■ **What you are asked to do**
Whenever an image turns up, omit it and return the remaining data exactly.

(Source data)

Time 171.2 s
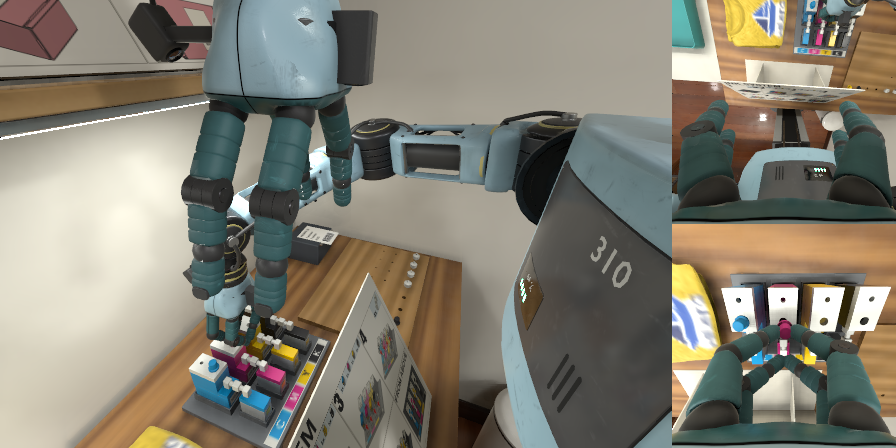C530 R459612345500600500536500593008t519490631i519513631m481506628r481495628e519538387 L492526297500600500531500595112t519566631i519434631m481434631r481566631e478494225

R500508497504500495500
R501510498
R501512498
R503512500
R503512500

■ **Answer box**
Time 171.2 s
C530 R459612345500600500536500593008t519490631i519513631m481506628r481495628e519538387 L492526297500600500531500595112t519566631i519434631m481434631r481566631e478494225

R500508497504500495500
R501510498
R501512498
R503512500
R503512500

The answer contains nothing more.